A comprehensive resource on the nature and value of African religious life
Portrayals of African spirituality have been tainted in the past by harmful stereotypes and negative judgments or have altogether ignored African religions. Very few scholarly works have encompassed the depth of how spiritual care is conceptualized and practiced in African and African diasporic communities.
Spiritual Care in African Religious Cultures offers insights into the nature and value of African religious life while also giving persons of different religious persuasions information about African beliefs and practices. This book reveals how practitioners of African traditional religions and people who engage in African spirituality draw on their own spiritual traditions to help them live satisfying and productive lives. Lartey addresses key beliefs about the divine realm, ancestors, evil, health, death, and life, as well as practices such as ceremonies, manifestation of spirit, naming, and healing rites inherent in African and African Heritage religions, which are utilized in providing care for persons amid the challenges of living. He invites us to go beyond maligning and misrepresenting African religions and to enter into the therapeutic and life-giving realities of African life and thought.

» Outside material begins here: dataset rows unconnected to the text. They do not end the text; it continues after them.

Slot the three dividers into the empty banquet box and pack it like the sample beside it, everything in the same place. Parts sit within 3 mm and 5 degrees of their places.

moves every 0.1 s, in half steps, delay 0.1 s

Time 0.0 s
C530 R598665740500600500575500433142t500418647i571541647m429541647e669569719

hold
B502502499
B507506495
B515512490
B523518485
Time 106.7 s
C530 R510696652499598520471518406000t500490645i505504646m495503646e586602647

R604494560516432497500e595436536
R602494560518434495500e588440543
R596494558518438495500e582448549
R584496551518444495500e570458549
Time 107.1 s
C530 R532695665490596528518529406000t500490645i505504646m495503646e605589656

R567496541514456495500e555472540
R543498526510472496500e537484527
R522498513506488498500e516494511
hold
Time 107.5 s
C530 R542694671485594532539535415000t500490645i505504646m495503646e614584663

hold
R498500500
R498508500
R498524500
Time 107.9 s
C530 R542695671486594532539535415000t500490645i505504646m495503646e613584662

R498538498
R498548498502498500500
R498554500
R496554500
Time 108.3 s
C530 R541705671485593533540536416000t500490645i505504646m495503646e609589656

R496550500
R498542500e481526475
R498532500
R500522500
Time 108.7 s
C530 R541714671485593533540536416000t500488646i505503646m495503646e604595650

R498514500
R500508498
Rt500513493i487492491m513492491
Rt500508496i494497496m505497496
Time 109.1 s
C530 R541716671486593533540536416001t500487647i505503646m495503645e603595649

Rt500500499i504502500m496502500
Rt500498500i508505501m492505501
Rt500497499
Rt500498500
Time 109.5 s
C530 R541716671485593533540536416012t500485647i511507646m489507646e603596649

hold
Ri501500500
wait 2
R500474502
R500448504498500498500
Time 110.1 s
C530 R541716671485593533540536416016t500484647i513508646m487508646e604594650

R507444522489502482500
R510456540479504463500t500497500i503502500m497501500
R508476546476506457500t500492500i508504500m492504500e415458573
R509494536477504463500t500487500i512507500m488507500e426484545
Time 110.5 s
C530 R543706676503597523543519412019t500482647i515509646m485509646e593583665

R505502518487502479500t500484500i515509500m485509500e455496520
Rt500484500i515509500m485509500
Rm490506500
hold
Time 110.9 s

Spiritual Care in African Religious Cultures is a comprehensive resource on African understandings of spiritual care and has the potential to enhance communal relationships for multicultural communities.
Table of Contents
Foreword by Kofi Asare Opoku
Acknowledgments
Introduction
1 Nature of African Religion
2 Ritual: Sacred Technology of African Religious Cultures
3 Manifestation of Spirit: Sacred Possession: Elevated States of Consciousness
4 Challenges to Life: Chaos, Evil, and Misfortune in African Religious Cultures
5 Divination and Divine Guidance
6 Health, Healing, and Wholeness
7 Death Is Like Birth: Death and Life in African Religious Cultures
8 Tsamō: African Spiritual Care
Bibliography
Index
About the Author
Reviews
"A highly talented researcher and teacher, Emmanuel Lartey has written Spiritual Care in African Religious Cultures at a crucial time when national crises intersect to challenge the health and vibrancy of many communities. Lartey's African perspective holds insight for global concerns, showcasing the relevance of indigenous spirituality in the modern era. Offering ancient wisdom to contemporary questions regarding health, epistemology, and more, I highly recommend this book for both scholarly and general readers."—Jacob K. Olupona, professor, Harvard University
"Highlighting the vital role of spiritual care and community wellness, this book is essential for scholars and students seeking a nuanced understanding of African religion and its significance for Afro-diasporic communities today."—Joseph L. Tucker Edmonds, associate professor of Africana studies and religious studies, Indiana University, Indianapolis
"With pastoral theology and therapeutic models firmly anchored in and conversant with Western epistemologies, the field of spiritual care has struggled to adequately account for cosmologies that understand care work as restoration of harmony across human, communal, ecological, ancestral, and divine realms. Emmanuel Lartey's Spiritual Care in African Religious Cultures reconceptualizes the very foundation of the field by locating its origins in classically African sources. Through the lens of African religious cultures, Lartey redefines spiritual care as a relational, ritual-centered way of life capable of aligning the visible and invisible realms and addressing imbalance at personal, social, and cosmic levels. In doing so, he widens the field beyond the mere conception of it as a helping profession and presents it as a lived spirituality that blends care of the soul into every facet of everyday life. Lartey invites readers to reimagine the fundamental premises of spiritual care and this illuminating resource has the potential to reshape how care is taught, practiced, and embodied."—Stephanie M. Sears, lecturer in spiritual care, Harvard Divinity School
About the Author
Emmanuel Y. Lartey is Charles Howard Candler Professor of Pastoral Theology and Spiritual Care at the Candler School of Theology of Emory University. He is the author of Pastoral Theology in an Intercultural World (2006) and Postcolonializing God: An African Practical Theology (2013); and was co-editor of Postcolonial Images of Spiritual Care (2020).